Gene Discovery Rate in RNA-seq data — What do you mean "heterogeneity"?

I was curious regarding at what rate new genes are detected as the number of reads in RNA-seq data increases. Let’s start by looking at the results.

The figure shows how many genes there are with nonzero counts at certain read depths.

In particular I was interested how this discovery rate looked for single-cell RNA-seq data. I found some read files at ENA which was from human cells. The two data sets used are SRR445722 and SRR499825.

In the interest of saving space on my tiny laptop, I only kept the first four million reads in the fastq files. For each read number investigated, reads are first randomly sampled from the fastq file using the reservoir sampling of seqtk. The sampled reads are then mapped to the human transcriptome (Homo_sapiens.GRCh37.73.cdna.abinitio.fa) using bwa mem. To map from transcripts to genes, I use eXpress (with the annotation file Homo_sapiens.GRCh37.73.gtf.gz). The final step is to count the number of genes which have counts different from 0.
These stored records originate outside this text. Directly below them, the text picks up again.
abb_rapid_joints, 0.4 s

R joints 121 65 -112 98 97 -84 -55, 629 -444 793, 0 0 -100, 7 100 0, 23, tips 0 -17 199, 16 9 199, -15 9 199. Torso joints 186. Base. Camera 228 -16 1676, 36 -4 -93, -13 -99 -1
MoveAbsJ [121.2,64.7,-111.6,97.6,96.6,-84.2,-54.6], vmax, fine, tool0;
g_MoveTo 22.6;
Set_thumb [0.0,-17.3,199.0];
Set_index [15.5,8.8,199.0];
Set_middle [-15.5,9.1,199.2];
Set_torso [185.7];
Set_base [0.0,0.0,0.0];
In the interest of time and simplicity, I didn’t perform any quality or adapter trimming of the data.

For each read count, the sampling was performed five times with different random seeds. In the figure these replicates can barely be seen, but at some pints some smaller colored points can be glanced.
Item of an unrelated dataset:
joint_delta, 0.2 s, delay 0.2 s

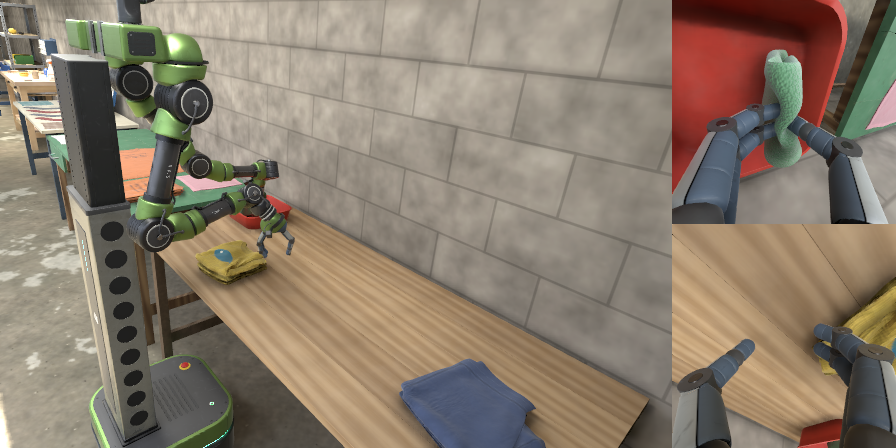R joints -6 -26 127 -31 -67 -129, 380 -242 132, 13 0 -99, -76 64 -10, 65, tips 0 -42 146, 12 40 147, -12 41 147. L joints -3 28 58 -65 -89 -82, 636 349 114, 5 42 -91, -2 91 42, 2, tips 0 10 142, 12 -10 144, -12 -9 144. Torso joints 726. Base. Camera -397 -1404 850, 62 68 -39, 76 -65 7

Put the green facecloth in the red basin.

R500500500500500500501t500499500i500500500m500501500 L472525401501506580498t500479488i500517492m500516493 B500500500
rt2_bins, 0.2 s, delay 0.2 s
These are the pipeline for the process for the two datasets:

for READS in $(seq 10000 10000 1000000)
do
    for i in $(seq 5)
    do
        echo $READS reads >> sample_num_genes_SRR445722.out
        seqtk sample -s$(date +%s) SRR445722_4M_reads.fastq $(echo "scale=8; $READS / 4000000" | bc) | \
        bwa mem -t 2 Homo_sapiens.GRCh37.73.cdna.abinitio.fa - | \
        express --no-bias-correct Homo_sapiens.GRCh37.73.cdna.abinitio.fa
        cut -f5 results.xprs | grep -v "\b0\b" | wc -l >> sample_num_genes.out
    done
done

and

for READS in $(seq 10000 10000 1000000)
do
    for i in $(seq 5)
    do
        echo $READS reads >> sample_num_genes_SRR499825.out

        SEED=$(date +%s)
        FRAC=$(echo "scale=8; $READS / 4000000" | bc)

        bwa mem -t 2 Homo_sapiens.GRCh37.73.cdna.abinitio.fa \
        <(seqtk sample -s$SEED SRR499825_1_4M_reads.fastq $FRAC) \
        <(seqtk sample -s$SEED SRR499825_2_4M_reads.fastq $FRAC) \
        | express --no-bias-correct Homo_sapiens.GRCh37.73.cdna.abinitio.fa

        cut -f5 results.xprs | grep -v "\b0\b" | wc -l >> sample_num_genes_SRR499825.out
    done
done

They are slightly different since SRR499825 is paired-ended while SRR445722 is single ended.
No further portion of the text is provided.